I am thankful for so much this year. It would be easy to complain about the interruption in my life– the time and energy that I’m losing to cancer. But it’s just an interruption, and complaining would only use up more time and energy.

Strangely, I’m oh so thankful for a cyst. Over and over again, doctors have told me how shocked they are that I presented with a cyst and was diagnosed with cancer. But the wonderful thing about the cyst is that it got big quickly and got me to a surgeon right away– nearly five years before I would have had a normal mammogram. The crazy formation of the cyst allowed me to be diagnosed while the cancer is still very treatable. I’m thankful for a surgeon who wanted to aspirate that cyst even though many doctors wouldn’t have encouraged me to do so. I’m thankful for a team of doctors who have coordinated all kinds of appointments and tests for me, just telling me when and where to show up, and for the fact that they have personally ensured that everything is scheduled in a timely manner.
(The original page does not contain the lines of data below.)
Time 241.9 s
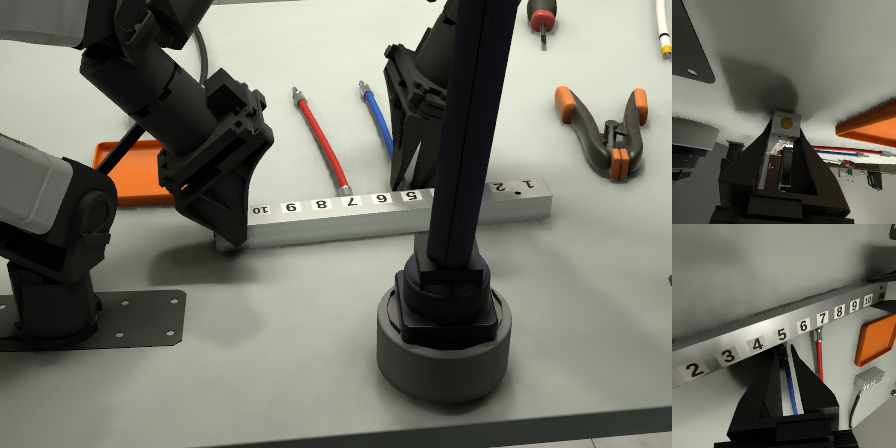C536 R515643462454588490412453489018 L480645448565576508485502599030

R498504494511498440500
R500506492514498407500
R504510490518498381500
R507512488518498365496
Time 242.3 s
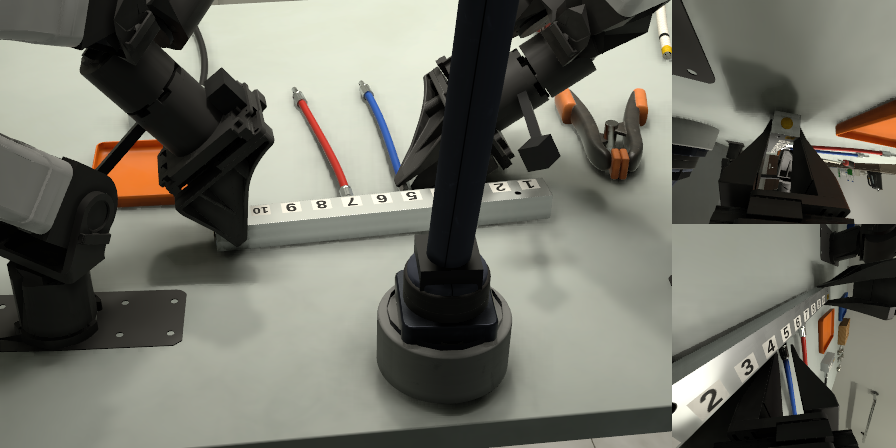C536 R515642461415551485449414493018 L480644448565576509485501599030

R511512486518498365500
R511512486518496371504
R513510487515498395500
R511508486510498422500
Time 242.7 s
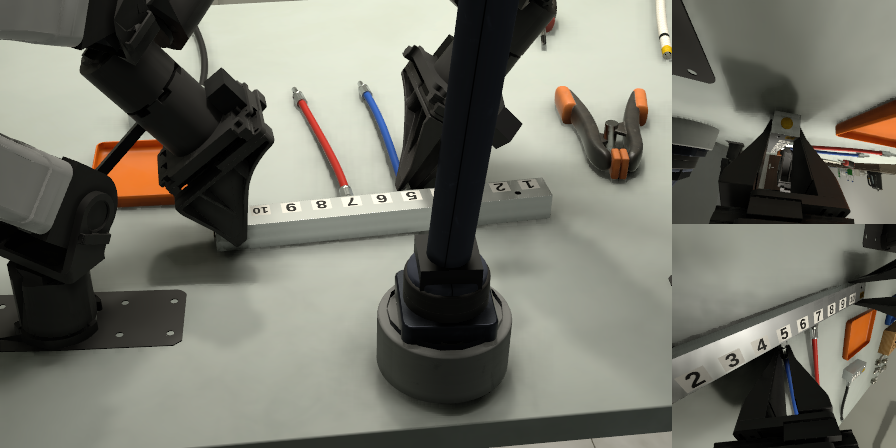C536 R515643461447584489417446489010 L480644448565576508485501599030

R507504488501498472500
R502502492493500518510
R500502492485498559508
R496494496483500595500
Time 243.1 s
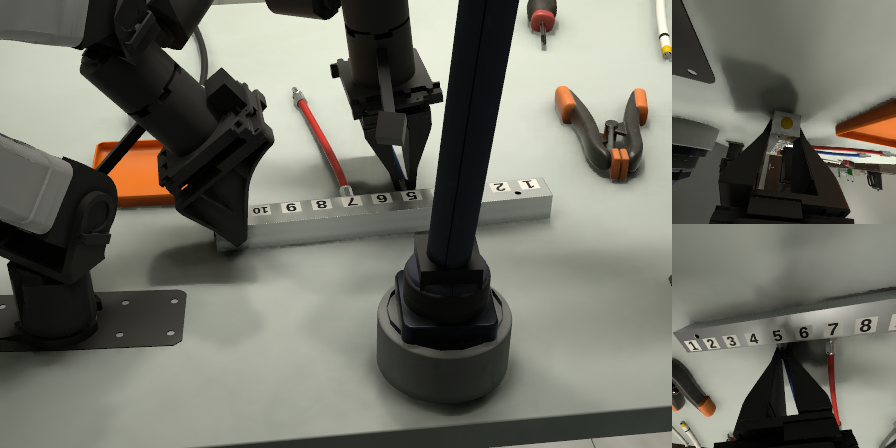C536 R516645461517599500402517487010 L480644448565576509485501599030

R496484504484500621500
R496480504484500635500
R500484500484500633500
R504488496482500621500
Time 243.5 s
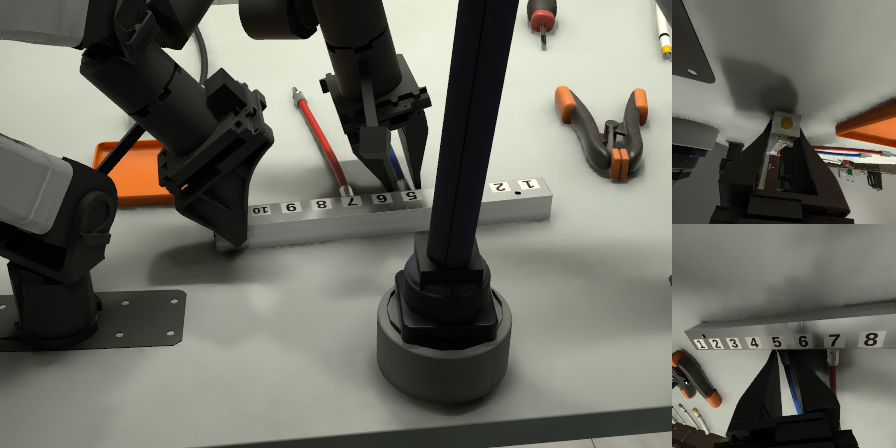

I’m thankful that both kids are in school now and I’m able to stay at home, managing all the appointments and chemo is so much easier when I can schedule everything and rest while they’re at school so that I can be “on” when they are home. And I’m so grateful for a super huge bus stop– it’s a whole community where the kids play for an hour after school most days, even on holidays and weekends. I always know that someone (usually several someones!) will look out for my kids if I can’t make it. I’ve made some great friends there and it’s so wonderful to live in a community where you run into friends all the time.
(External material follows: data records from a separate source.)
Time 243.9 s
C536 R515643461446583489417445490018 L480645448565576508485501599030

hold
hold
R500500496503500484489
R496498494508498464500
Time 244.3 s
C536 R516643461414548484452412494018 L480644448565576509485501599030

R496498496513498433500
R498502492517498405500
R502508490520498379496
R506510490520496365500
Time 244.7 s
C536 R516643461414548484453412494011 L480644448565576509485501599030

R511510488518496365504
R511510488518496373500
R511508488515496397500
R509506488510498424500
I’m thankful for an army of friends, relatives, and friends of friends who pray for me, encourage me, and take care of me and my family. Even though I’ve felt relatively well so far, I lose a lot of hours each day to napping and appointments, so not having to worry about cooking dinner every night is such a weight off my mind. I’m collecting a whole big box of the kindest cards and notes, I wish I could thank everyone personally, but there are far too many. It’s so touching how many think of me and take the time to write me.
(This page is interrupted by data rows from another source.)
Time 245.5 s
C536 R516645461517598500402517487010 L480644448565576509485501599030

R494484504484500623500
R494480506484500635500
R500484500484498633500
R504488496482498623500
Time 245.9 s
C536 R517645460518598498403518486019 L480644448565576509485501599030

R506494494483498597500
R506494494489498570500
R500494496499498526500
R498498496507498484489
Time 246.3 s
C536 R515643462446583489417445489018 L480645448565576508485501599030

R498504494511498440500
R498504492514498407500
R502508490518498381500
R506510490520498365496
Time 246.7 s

Of course, I’m thankful for my dear friend Sally. She’s blessed my family with the most special photos of us all together, and I know so many appreciate the photos she’s taking of me to share along the way. She’s made time to come along with me to appointments, chemo, wig shopping, and when I had my head shaved. She’s got her own family to take care of, yet she makes sure that I don’t walk a step alone. We have a lot of fun, honestly, but every once in a while shake our heads that this is how we now fill our mornings out. And yet, I’m sure it never crosses her mind not to tag along. My parents and brother check on me all the time and I know think of me even more. I’m sure hardest of all, they’re letting me have some independence to try to keep things normal for my family. I couldn’t be more thankful for two kids than I am for Emma Clare and Turner. They play together so well– I’m sure they argue and occasionally there are tears, but for the most part, if we’re home, they find something to do together and I have to ask them to come hang out with me! They’re great at letting me nap, they’ll watch TV or play together quietly enough for me to sleep for a couple of hours, even if Clay is at work. They love me so much, and have dealt with everything from missed field trips to my bald head with such graciousness. And I’m so thankful for Clay. He takes care of me when I need it, lets me be normal when I can, and tells me I’m beautiful (and means it!) even now that I have no hair.
God continues to make my body strong. Every day I am thankful for the strength I have. I am overwhelmed with gratitude, knowing that even in a difficult situation, I couldn’t ask for more.